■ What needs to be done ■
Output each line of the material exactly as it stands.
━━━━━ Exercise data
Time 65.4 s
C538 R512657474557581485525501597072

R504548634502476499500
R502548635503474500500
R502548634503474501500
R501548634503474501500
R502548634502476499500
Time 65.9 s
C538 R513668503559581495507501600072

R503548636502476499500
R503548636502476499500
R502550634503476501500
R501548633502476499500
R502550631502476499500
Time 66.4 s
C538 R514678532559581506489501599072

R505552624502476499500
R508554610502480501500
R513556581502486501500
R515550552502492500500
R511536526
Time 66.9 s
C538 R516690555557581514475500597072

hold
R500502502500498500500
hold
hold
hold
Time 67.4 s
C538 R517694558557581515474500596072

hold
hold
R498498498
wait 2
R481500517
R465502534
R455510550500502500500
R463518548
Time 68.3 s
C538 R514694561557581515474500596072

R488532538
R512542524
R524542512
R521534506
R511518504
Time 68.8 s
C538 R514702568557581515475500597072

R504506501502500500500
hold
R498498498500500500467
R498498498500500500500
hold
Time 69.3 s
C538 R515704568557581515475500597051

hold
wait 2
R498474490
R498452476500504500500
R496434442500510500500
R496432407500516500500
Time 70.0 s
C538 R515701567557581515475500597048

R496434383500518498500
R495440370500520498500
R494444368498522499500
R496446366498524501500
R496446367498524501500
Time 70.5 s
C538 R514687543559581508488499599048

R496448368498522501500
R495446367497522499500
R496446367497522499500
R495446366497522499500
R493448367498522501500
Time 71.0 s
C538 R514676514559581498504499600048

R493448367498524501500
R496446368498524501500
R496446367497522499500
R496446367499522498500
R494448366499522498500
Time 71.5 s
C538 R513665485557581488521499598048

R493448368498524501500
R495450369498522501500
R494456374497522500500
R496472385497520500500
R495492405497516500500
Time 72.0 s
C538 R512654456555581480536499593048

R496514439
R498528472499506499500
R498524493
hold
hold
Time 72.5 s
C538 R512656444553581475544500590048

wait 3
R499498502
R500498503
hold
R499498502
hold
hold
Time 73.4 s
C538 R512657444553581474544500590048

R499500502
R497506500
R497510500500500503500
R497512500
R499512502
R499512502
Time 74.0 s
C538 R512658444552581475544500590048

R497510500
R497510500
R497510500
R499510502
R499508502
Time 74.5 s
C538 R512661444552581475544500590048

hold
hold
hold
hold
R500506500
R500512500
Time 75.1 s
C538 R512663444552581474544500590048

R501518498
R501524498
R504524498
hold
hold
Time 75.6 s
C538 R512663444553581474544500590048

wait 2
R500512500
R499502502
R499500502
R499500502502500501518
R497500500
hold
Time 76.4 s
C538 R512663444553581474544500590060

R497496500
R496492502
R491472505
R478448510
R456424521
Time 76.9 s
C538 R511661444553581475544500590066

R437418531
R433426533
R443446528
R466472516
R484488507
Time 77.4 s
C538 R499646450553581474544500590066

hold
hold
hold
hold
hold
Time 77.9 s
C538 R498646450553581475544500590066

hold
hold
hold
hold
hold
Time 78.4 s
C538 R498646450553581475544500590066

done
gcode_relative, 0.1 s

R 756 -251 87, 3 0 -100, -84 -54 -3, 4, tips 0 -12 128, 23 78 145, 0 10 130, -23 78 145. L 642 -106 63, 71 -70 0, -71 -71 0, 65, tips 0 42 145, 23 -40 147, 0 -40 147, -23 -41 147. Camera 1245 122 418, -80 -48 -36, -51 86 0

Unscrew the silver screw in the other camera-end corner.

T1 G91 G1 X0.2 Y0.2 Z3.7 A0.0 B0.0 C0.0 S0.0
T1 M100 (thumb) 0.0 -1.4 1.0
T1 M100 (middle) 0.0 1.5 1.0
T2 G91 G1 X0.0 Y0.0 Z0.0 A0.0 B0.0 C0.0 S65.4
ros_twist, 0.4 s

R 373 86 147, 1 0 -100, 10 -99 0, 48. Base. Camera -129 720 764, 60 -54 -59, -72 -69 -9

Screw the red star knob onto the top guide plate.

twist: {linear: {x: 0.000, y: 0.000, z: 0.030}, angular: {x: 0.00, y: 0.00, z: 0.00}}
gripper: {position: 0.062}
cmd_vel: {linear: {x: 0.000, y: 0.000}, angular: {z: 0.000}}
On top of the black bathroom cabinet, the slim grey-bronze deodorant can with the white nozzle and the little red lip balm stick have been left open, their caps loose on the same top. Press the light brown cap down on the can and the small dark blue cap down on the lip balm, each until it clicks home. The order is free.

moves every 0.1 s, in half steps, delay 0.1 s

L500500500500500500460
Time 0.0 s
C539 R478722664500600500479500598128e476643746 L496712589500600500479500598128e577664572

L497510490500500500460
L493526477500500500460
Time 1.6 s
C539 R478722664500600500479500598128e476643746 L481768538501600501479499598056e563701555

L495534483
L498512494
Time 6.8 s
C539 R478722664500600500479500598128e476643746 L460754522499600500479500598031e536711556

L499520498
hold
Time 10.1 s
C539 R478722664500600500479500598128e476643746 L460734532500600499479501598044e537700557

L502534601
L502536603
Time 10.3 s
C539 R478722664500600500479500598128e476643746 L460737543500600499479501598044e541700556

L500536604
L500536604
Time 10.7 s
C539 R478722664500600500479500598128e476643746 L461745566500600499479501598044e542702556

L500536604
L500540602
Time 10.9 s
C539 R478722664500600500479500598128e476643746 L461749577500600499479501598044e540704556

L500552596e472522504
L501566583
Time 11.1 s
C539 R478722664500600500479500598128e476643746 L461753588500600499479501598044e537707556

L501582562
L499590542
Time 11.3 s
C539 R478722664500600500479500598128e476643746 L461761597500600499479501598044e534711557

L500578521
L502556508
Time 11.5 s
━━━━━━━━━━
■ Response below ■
Time 65.4 s
C538 R512657474557581485525501597072

R504548634502476499500
R502548635503474500500
R502548634503474501500
R501548634503474501500
R502548634502476499500
Time 65.9 s
C538 R513668503559581495507501600072

R503548636502476499500
R503548636502476499500
R502550634503476501500
R501548633502476499500
R502550631502476499500
Time 66.4 s
C538 R514678532559581506489501599072

R505552624502476499500
R508554610502480501500
R513556581502486501500
R515550552502492500500
R511536526
Time 66.9 s
C538 R516690555557581514475500597072

hold
R500502502500498500500
hold
hold
hold
Time 67.4 s
C538 R517694558557581515474500596072

hold
hold
R498498498
wait 2
R481500517
R465502534
R455510550500502500500
R463518548
Time 68.3 s
C538 R514694561557581515474500596072

R488532538
R512542524
R524542512
R521534506
R511518504
Time 68.8 s
C538 R514702568557581515475500597072

R504506501502500500500
hold
R498498498500500500467
R498498498500500500500
hold
Time 69.3 s
C538 R515704568557581515475500597051

hold
wait 2
R498474490
R498452476500504500500
R496434442500510500500
R496432407500516500500
Time 70.0 s
C538 R515701567557581515475500597048

R496434383500518498500
R495440370500520498500
R494444368498522499500
R496446366498524501500
R496446367498524501500
Time 70.5 s
C538 R514687543559581508488499599048

R496448368498522501500
R495446367497522499500
R496446367497522499500
R495446366497522499500
R493448367498522501500
Time 71.0 s
C538 R514676514559581498504499600048

R493448367498524501500
R496446368498524501500
R496446367497522499500
R496446367499522498500
R494448366499522498500
Time 71.5 s
C538 R513665485557581488521499598048

R493448368498524501500
R495450369498522501500
R494456374497522500500
R496472385497520500500
R495492405497516500500
Time 72.0 s
C538 R512654456555581480536499593048

R496514439
R498528472499506499500
R498524493
hold
hold
Time 72.5 s
C538 R512656444553581475544500590048

wait 3
R499498502
R500498503
hold
R499498502
hold
hold
Time 73.4 s
C538 R512657444553581474544500590048

R499500502
R497506500
R497510500500500503500
R497512500
R499512502
R499512502
Time 74.0 s
C538 R512658444552581475544500590048

R497510500
R497510500
R497510500
R499510502
R499508502
Time 74.5 s
C538 R512661444552581475544500590048

hold
hold
hold
hold
R500506500
R500512500
Time 75.1 s
C538 R512663444552581474544500590048

R501518498
R501524498
R504524498
hold
hold
Time 75.6 s
C538 R512663444553581474544500590048

wait 2
R500512500
R499502502
R499500502
R499500502502500501518
R497500500
hold
Time 76.4 s
C538 R512663444553581474544500590060

R497496500
R496492502
R491472505
R478448510
R456424521
Time 76.9 s
C538 R511661444553581475544500590066

R437418531
R433426533
R443446528
R466472516
R484488507
Time 77.4 s
C538 R499646450553581474544500590066

hold
hold
hold
hold
hold
Time 77.9 s
C538 R498646450553581475544500590066

hold
hold
hold
hold
hold
Time 78.4 s
C538 R498646450553581475544500590066

done
gcode_relative, 0.1 s

R 756 -251 87, 3 0 -100, -84 -54 -3, 4, tips 0 -12 128, 23 78 145, 0 10 130, -23 78 145. L 642 -106 63, 71 -70 0, -71 -71 0, 65, tips 0 42 145, 23 -40 147, 0 -40 147, -23 -41 147. Camera 1245 122 418, -80 -48 -36, -51 86 0

Unscrew the silver screw in the other camera-end corner.

T1 G91 G1 X0.2 Y0.2 Z3.7 A0.0 B0.0 C0.0 S0.0
T1 M100 (thumb) 0.0 -1.4 1.0
T1 M100 (middle) 0.0 1.5 1.0
T2 G91 G1 X0.0 Y0.0 Z0.0 A0.0 B0.0 C0.0 S65.4
ros_twist, 0.4 s

R 373 86 147, 1 0 -100, 10 -99 0, 48. Base. Camera -129 720 764, 60 -54 -59, -72 -69 -9

Screw the red star knob onto the top guide plate.

twist: {linear: {x: 0.000, y: 0.000, z: 0.030}, angular: {x: 0.00, y: 0.00, z: 0.00}}
gripper: {position: 0.062}
cmd_vel: {linear: {x: 0.000, y: 0.000}, angular: {z: 0.000}}
On top of the black bathroom cabinet, the slim grey-bronze deodorant can with the white nozzle and the little red lip balm stick have been left open, their caps loose on the same top. Press the light brown cap down on the can and the small dark blue cap down on the lip balm, each until it clicks home. The order is free.

moves every 0.1 s, in half steps, delay 0.1 s

L500500500500500500460
Time 0.0 s
C539 R478722664500600500479500598128e476643746 L496712589500600500479500598128e577664572

L497510490500500500460
L493526477500500500460
Time 1.6 s
C539 R478722664500600500479500598128e476643746 L481768538501600501479499598056e563701555

L495534483
L498512494
Time 6.8 s
C539 R478722664500600500479500598128e476643746 L460754522499600500479500598031e536711556

L499520498
hold
Time 10.1 s
C539 R478722664500600500479500598128e476643746 L460734532500600499479501598044e537700557

L502534601
L502536603
Time 10.3 s
C539 R478722664500600500479500598128e476643746 L460737543500600499479501598044e541700556

L500536604
L500536604
Time 10.7 s
C539 R478722664500600500479500598128e476643746 L461745566500600499479501598044e542702556

L500536604
L500540602
Time 10.9 s
C539 R478722664500600500479500598128e476643746 L461749577500600499479501598044e540704556

L500552596e472522504
L501566583
Time 11.1 s
C539 R478722664500600500479500598128e476643746 L461753588500600499479501598044e537707556

L501582562
L499590542
Time 11.3 s
C539 R478722664500600500479500598128e476643746 L461761597500600499479501598044e534711557

L500578521
L502556508
Time 11.5 s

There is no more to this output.